Recently, I have been all over. I've been all over the map for most of my life. Currently, I write from Union Station in Chicago, having recently arrived in the Windy City from out West. Montana. Getting around, seeing the sights, is something that has a tinge of sacridity to me. I made up the word sacridity, but its meaning should be clear. Something that has always been a comfort to me on my travels, both stateside and beyond, is that something about each place, with precious few unpleasant exceptions, has felt familiar.
I love the rows of houses and restaurants in Lincoln Park as if they were home, I love the big empty of eastern New Mexico for the endless stories she has to tell. I love the rolling hills and farms and forests of southern Indiana and northern Kentucky for the gentle, fertile beauty she won't, but ought to, boast about.
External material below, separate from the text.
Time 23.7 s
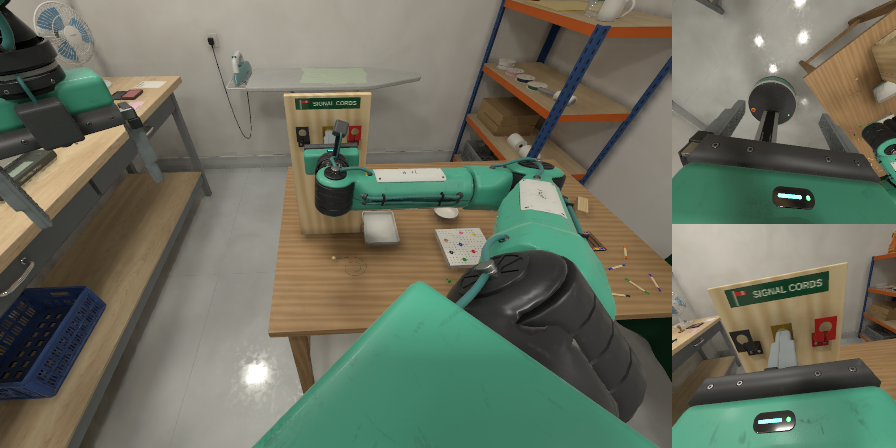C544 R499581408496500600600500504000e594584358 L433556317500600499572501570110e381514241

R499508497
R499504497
I love northwest Montana for her density and I love eastern Montana for her bleak beauty. I love central Africa for her familiar foreignness and I love central China for her landscapes so complex that simple wonder is the only possible response. But most of all, I love how all of these places have been my genuine, comfortable home.
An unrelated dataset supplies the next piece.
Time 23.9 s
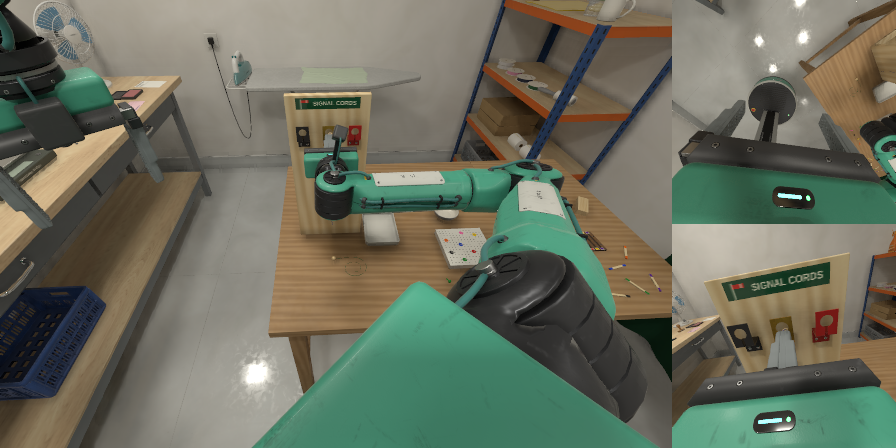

What I am describing is feeling like a local. I don't mean knowing the best place to get a cheap meal or who to call when your car breaks down, though with the internet now you can easily get these insider tips in any town, big or small. What I mean is that every place holds a small piece of magic reserved for the expectant and curious traveler. All there is to do is be open to whatever may be around the next corner, next tree, and listen.
Going through any place acknowledging only the pavement 100 feet ahead, or worse yet, the screen 6 inches ahead, is a tragic miss that leaves the misser worse off than they were before. A local knows what surrounds them, and a traveler who pays attention, pays critical thought, to what’s around them, is rapidly becoming a local because, well, they are learning. They are acquainting. In this way, anyone can be a local simply by being ready and open to take is what the world shows them.
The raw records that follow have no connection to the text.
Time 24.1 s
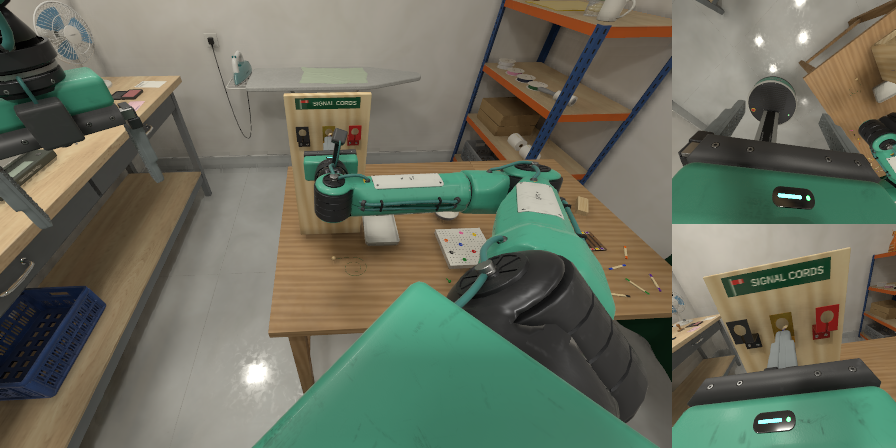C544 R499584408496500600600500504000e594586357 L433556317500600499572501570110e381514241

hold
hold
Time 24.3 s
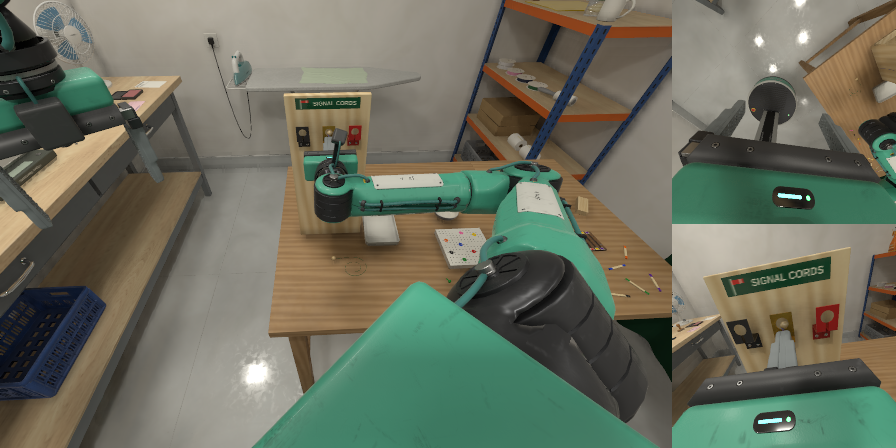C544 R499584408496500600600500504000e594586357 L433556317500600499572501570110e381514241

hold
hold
Traversing this country or any country firmly on the ground reveals these things unseen. The term 'fly over state' makes me happy because it implies there are fewer people to clog up the roads and obstruct the views. There is something about not even knowing where you are staying or what you're doing, sleeping outside, that connects one more deeply to a place than six months in an apartment ever could. But moreover, I have found this way of traveling breeds a desire, a desire to live the lives of everyone you see, to know what it’s like in that town, that big city, or that tiny farmhouse that’s close to absolutely nothing.Â
Presently, I am on a train, traveling through the southern parts of Chicago (yes I was in Union Station a few paragraphs ago, I write in chunks), and I almost feel like I am leaving home even though I am bound for Houston, which is as much of a traditional home as I have ever known. Sure, I was born in Chicago, though I never lived here past the age where memory develops, so it has never really been a home to me in the way we think of home. But it also is a home because it is a place where I have come to with curiosity, a place that beckons any visitor without malicious intent to come, see, learn and contribute. Being a local can happen as soon as you pass the city limit sign and can last long after you depart. You see, being a local is an attitude, free of resident requirements and not granting the freedom to complain about tourists or Californians. Being a local means expecting to be wowed by architecture and landscape features in equal measure, about trying food you haven’t heard of and about smiling at every last person you pass, be it 100 a minute in Chicago, or 2 people a day in Condon, Montana.Â
Being a local isn’t knowing every last thing about a place. It is wanting to know every last thing about a place because the world is a beautiful and deeply interesting place, and you see that and would rather experience that than sit in the same place, doing the same thing, until expiration. Being a local is a state of being, not an address on a document. It is the ability to be content alone or in a crowd, on a mountain, on the road or in a stadium. Being a local, to me, is being curious.
A word of caution. While going everywhere all at once is something I find deeply rewarding, it can be lonely. The company afforded to an expectant traveler by a place, and by a person, are two different kinds of company. Both can sustain, for a time, but each impacts the heart differently. I am not judging which is better or worse, that is an impossible task, but they are different. Being a local in so many different places means that the city, or lack thereof, is often the closest companion you have.Â
Speaking of being a local everywhere, I am home, to where, as much as I have been a local in the traditional sense, I am a local. Texas. I have had many adventures and misadventures far from home this summer, in places where I mostly felt like a local and occasionally felt very far from home. I deeply look forward to speaking with as many of you as I can one on one to relay my adventures and maybe, just maybe, inspire someone to go and be a local in a place they have never been.
You put to words the very feeling of my travels, expressing the joy, wonder and sometimes loneliness of an explorer's wandering heart - thanks.